99 The Handmaid’s Tale

handmaidstaleby Margaret Atwood, 1986

I read The Handmaid’s Tale years ago and, while I loved it, I didn’t remember many specific details of this classic feminist dystopia. I’ll just give it a little re-read before the Hulu series comes out, I thought. Little did I know that I’d find myself reading this, fists literally clenched, terrified that I was staring into my future.

The Handmaid’s Tale is the story of Offred. Living in the Republic of Gilead after war and environmental destruction have rendered many citizens sterile, Offred belongs to the small, prized group of women who can still reproduce – she is a handmaid. Wearing a long red dress to signify her fertility and a white hat with blinders to encourage demureness, she has been assigned to the Republic’s Commander and it is her job to create a child with him.

I don’t want to reveal too much of the plot, as it is really does become more horrifying as it unfolds, a sort of avalanche of misogynist oppression. I will say that Atwood is eerily prescient in her descriptions of this dystopian society and the lengths it goes to in the name of “protecting” its women. For that is what they claim to do: protect women. In this society in which women are not to speak to each other, are not to read nor write, are assigned to a man instead of choosing one for themselves, this is deemed freedom. They are told to remember that they’ve been given more than they’ve had taken away, that their problems of humiliating blind dates and desperation for a relationship have been solved. They are there to fulfill the womanliest of duties and are “revered” for their purpose. Never mind that, should they fail to conceive, the fault is theirs alone. Only women can be infertile, you see. Male virility remains, however theoretically, intact.

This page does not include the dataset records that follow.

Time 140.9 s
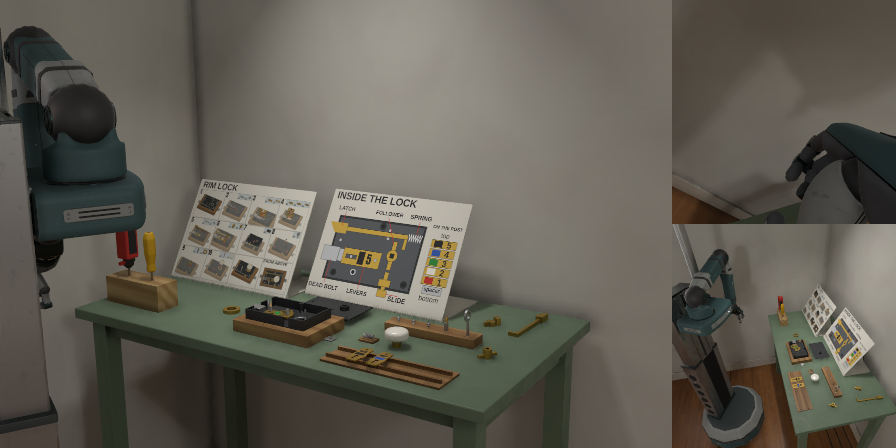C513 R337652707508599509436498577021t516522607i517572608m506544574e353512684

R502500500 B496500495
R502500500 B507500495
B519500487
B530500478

If these practices seem preposterous, if you think they are outside the realm of possibility, I urge you to think again:

It was after the catastrophe, when they shot the president and machine-gunned Congress and the army declared a state of emergency. They blamed it on the Islamic fanatics, at the time. Keep calm, they said on television. Everything is under control… That was when they suspended the Constitution. They said it would be temporary. There wasn’t even any rioting in the streets. People stayed home at night, watching television, looking for some direction. There wasn’t even an enemy you could put your finger on.

Firmly rooted racist policies and fears were a direct cause of this society’s collapse. There was an otherness that allowed citizens to turn a blind eye to the discrimination, feeling only grateful that these things were not happening to them. “This may not seem ordinary to you now, but after a time it will. It will become ordinary,” says one of the Aunts who trains the handmaids. And that is the moral, that is what we must fight, the ordinariness of the violation of rights, of violence, of abuse. The more we are grateful that it is others who are being forced to register for their religion, others who risk being shot by police at a routine traffic stop, others who are not allowed to make choices for their own bodies, the more this will be ordinary and more we will be complicit with the agenda of hate. The Handmaid’s Tale was speculative fiction back in 1986. It must not become truth today.

I must mention one final quote that struck me as so important. Skirting decorum, the Commander invites Offred to his office for a clandestine visit. Her awe upon seeing the room is notable:

All around the wall there are bookcases. They’re filled with books. Books and books and books, right out in plain view, no locks, no boxes. No wonder we can’t come in here. It’s an oasis of the forbidden.

In this time of subjugation, books are the wanton fruit. Knowledge is power. Fear of that power has never been stronger than it is today.